Today we also had two excellent keynote speeches from Annette Markham and Daniela Dimitriva. Annette discussed reflexive ethics and gave a number of recommended readings. One huge take away from her presentation is the idea that methods should come first and ethics follow. I like that concept, it contains the idea that ethics is embedded in each of us and that we must know what we plan on doing in our research before we look at the ethical ways to accomplish the goals. A second point that bubbled up during discussion was the idea that subjects and researchers are not distinct entities, rather that a form of alchemy is worked that eliminates or lessens the divisions between researchers and subjects.

She outlined the following positions of the reflexive researcher:

  • Prepared
  • Present/Aware
  • Adaptive
  • Context Sensitive
  • Honest/Mindful


    The following steps were outlined for developing methodology:

  • Constructing the question and laying out general themes
  • Accessing participants and defining field boundaries
  • Collecting information
  • Filtering and organizing information
  • Analyzing data in general themes
  • Interpreting general themes
  • Representing self and others in writing


    Recommended reading list:

  • Laing, Ronald David (1969). Self and Others. London: Tavistock: Rei Edition Paperback Viking Pr 1991
  • Bateson, Gregory (1972). Steps to an ecology of mind. Toronto, Canada: Chandler Publishing.
  • Gergen, Kenneth (1991).
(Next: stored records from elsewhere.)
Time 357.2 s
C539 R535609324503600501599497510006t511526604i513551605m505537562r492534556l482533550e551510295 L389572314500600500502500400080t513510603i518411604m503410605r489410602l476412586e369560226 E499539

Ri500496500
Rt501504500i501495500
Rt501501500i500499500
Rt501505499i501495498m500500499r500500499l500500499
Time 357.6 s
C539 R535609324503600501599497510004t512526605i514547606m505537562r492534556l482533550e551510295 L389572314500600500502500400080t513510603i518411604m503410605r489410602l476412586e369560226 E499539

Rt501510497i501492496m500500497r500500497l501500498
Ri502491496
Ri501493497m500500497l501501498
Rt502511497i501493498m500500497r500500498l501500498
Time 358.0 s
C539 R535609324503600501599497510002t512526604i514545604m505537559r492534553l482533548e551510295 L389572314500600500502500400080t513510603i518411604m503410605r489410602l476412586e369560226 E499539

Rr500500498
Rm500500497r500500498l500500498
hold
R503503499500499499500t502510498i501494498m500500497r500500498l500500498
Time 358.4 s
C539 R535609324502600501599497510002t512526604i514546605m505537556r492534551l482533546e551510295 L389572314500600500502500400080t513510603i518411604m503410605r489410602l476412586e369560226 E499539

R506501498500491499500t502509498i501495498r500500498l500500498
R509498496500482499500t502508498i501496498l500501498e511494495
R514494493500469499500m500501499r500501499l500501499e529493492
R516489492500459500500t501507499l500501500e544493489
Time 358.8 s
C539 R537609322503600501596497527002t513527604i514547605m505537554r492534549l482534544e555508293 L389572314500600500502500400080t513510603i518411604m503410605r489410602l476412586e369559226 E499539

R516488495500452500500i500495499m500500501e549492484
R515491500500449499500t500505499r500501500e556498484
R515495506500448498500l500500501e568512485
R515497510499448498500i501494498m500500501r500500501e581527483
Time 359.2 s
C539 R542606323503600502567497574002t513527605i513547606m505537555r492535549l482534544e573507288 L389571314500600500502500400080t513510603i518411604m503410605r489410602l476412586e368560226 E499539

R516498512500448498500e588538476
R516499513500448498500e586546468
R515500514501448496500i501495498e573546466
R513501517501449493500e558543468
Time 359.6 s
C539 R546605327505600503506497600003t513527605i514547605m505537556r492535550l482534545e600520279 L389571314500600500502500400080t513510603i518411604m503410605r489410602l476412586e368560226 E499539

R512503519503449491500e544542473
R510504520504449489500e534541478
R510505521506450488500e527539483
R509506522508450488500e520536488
The Saturated Self. Basic Books
  • Wolf, Margery (1992). A Thrice-Told Tale: Feminism, Postmodernism, and Ethnographic Responsibility. Stanford University Press.
  • Ashmore, Malcome (1989). The Reflexive Thesis. The University of Chicago Press.
  • Richardson, Laurel (2000). Writing: A method of inquiry. In N. K. Denzin & Y. S. Lincoln (Eds.), Handbook of qualitative research (pp. 923-948). Thousand Oaks, CA: Sage Publications.
  • Fine, Michelle (1994). Working the Hyphens: Reinventing Self and Other in Qualitative Research. In N. K. Denzin and Y. S. Lincoln, eds., Handbook of Qualitative Research, Thousand Oaks, CA: Sage Publications.
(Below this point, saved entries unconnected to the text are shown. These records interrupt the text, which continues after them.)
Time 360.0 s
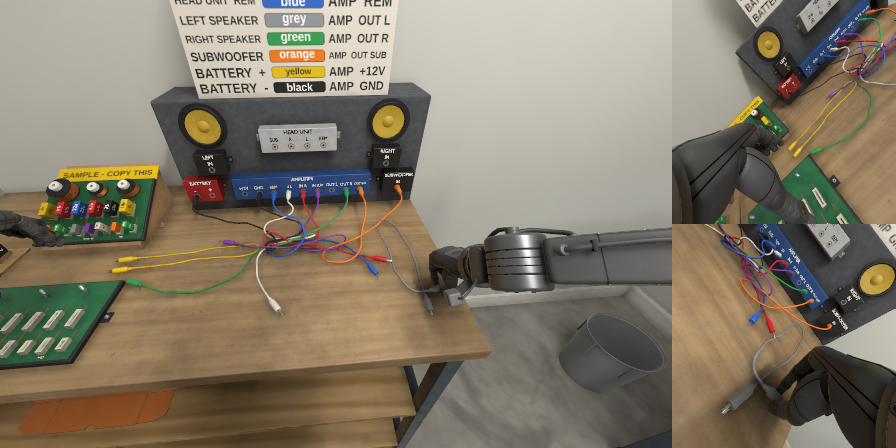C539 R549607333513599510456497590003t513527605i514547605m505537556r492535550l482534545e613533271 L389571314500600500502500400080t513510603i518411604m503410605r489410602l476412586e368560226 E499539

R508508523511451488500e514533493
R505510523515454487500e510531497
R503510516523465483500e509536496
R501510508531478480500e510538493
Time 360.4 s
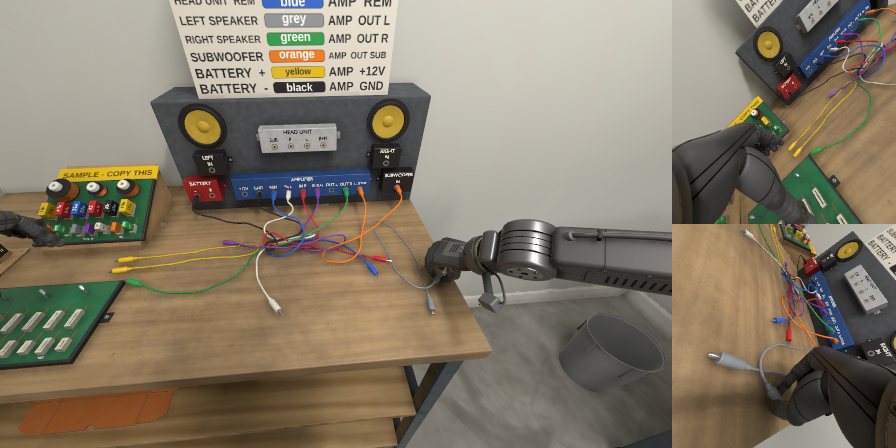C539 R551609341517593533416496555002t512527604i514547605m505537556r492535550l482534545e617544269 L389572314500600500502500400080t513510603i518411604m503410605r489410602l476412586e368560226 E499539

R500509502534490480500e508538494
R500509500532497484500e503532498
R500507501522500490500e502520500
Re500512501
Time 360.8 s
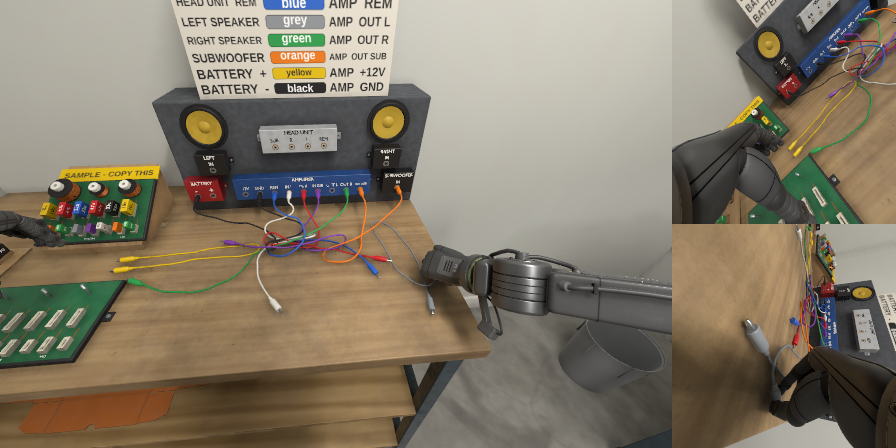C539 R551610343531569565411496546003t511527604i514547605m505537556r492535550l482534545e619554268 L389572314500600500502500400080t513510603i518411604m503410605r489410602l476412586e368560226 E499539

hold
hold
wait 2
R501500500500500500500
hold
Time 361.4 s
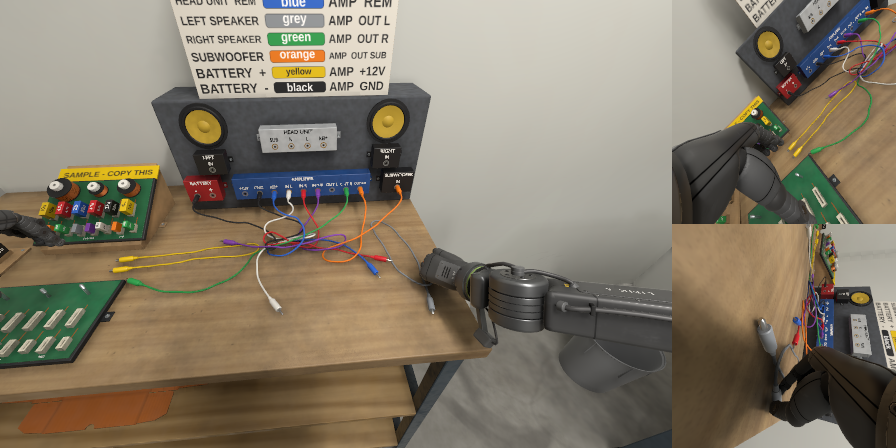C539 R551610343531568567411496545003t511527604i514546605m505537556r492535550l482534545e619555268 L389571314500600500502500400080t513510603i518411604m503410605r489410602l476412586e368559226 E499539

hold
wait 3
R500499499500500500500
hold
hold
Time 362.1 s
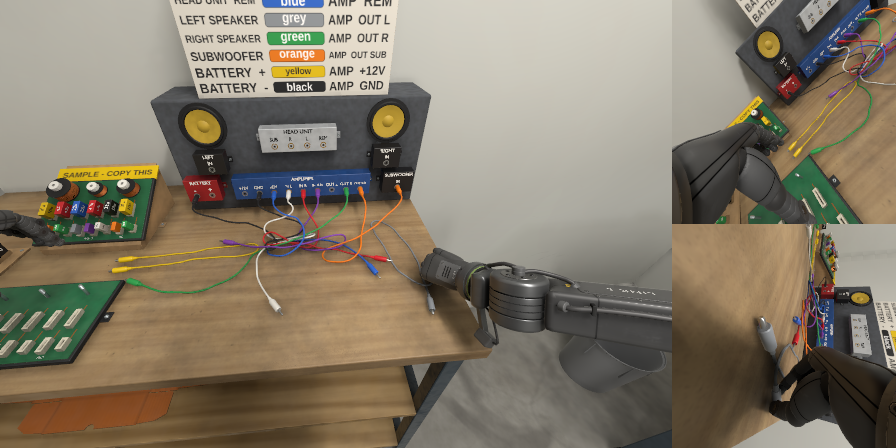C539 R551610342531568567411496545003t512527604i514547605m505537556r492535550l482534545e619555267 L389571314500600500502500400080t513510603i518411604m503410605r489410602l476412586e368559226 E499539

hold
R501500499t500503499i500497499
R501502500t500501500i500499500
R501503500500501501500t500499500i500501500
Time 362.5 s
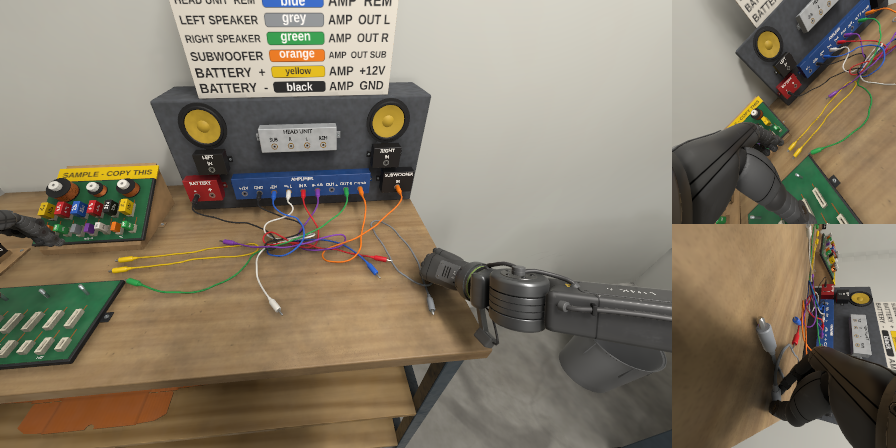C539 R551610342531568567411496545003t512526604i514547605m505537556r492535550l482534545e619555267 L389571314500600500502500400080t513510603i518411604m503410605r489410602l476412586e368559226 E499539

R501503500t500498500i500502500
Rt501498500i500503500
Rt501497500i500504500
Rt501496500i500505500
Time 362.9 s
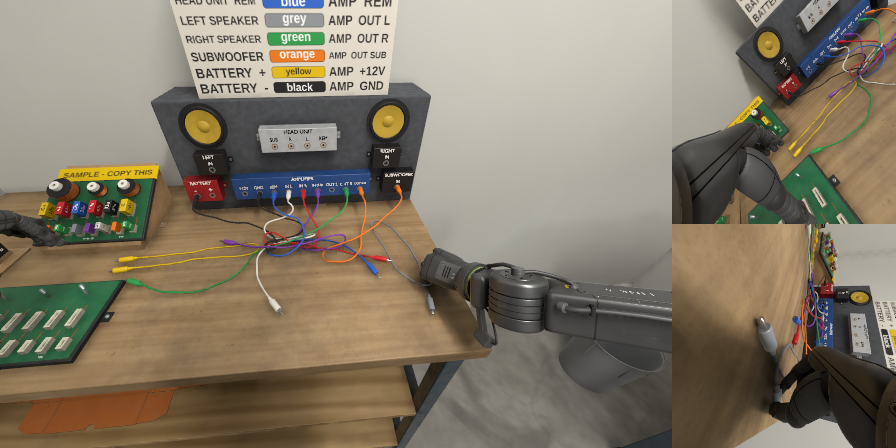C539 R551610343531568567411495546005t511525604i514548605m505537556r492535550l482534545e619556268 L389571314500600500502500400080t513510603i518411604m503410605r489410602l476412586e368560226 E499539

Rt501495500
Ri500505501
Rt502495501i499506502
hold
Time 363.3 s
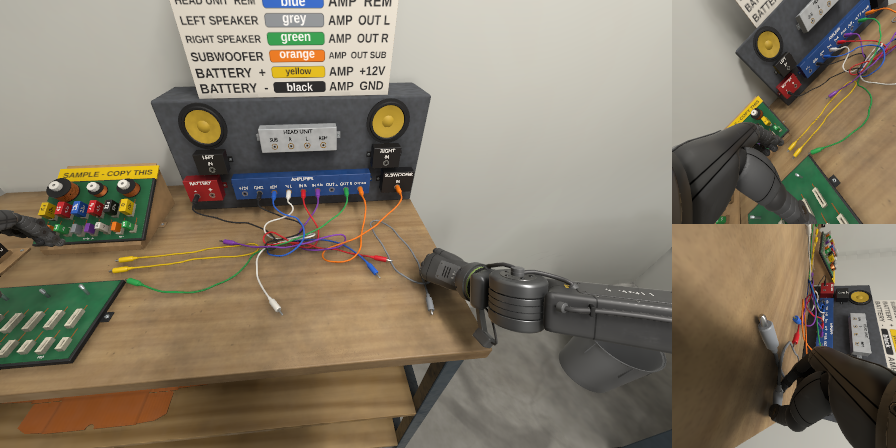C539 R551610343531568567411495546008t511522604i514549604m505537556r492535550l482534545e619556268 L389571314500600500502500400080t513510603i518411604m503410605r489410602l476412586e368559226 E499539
    Daniela Dimitrova presented a research paper she co-wrote with Michael Bugeja entitled "Exploring the Half-Life of Internet Footnotes"
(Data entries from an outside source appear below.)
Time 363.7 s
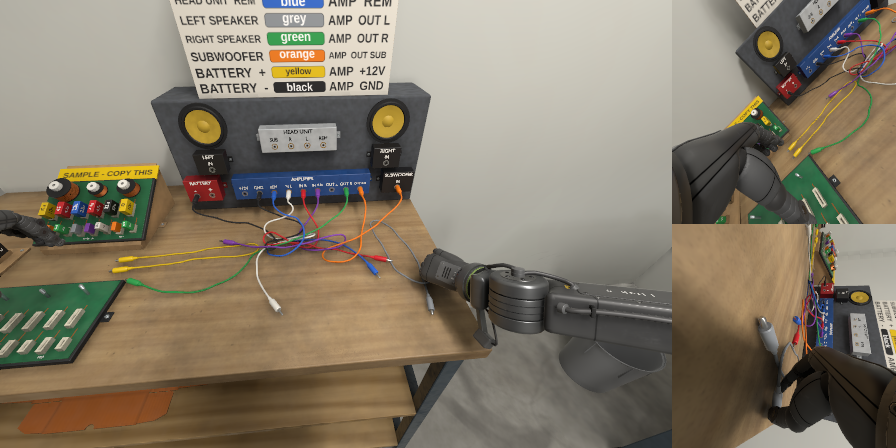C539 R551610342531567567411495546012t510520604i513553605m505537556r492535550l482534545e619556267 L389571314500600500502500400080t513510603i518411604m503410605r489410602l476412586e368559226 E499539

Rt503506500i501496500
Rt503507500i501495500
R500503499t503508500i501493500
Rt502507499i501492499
    Abstract: This exploratory study examines use of online citations, focusing on 2003 AEJMC papers accepted by the Communication Technology and Policy division. Authors analyze papers using URL reference addresses in bibliographies and document some 40% of online citations being unavailable a year later. Results show that .edu is the most stable domain. Reasons for "dead" URL addresses also are explored. Finally authors offer recommendations for researchers who use Internet citations. This abstract was lifted from the Association for Education in Journalism and Mass Communication.

    The paper looks at online information as historical artifact. They contend that footnotes are the most basic research component There are two key elements of academic citations: Attribution, and Access.Secondly they assert that webpages exhibit two types of longevity: Constancy/stability of information, and permanence of the site.

    Findings include:

  • 51% of links in the research articles worked when clicked on.
  • 60% of the URL's worked when pasted into browser.
  • 57% of the links that worked matched the content discussed in the articles.
  • 10% of the citations did not include a retrieval date.

    They calculate that the half-life of internet footnotes = 1.4 years or 1 year and 3 months. Half-life is defined as the point at which 50% of the citations as given in the articles have disappeared from the internet.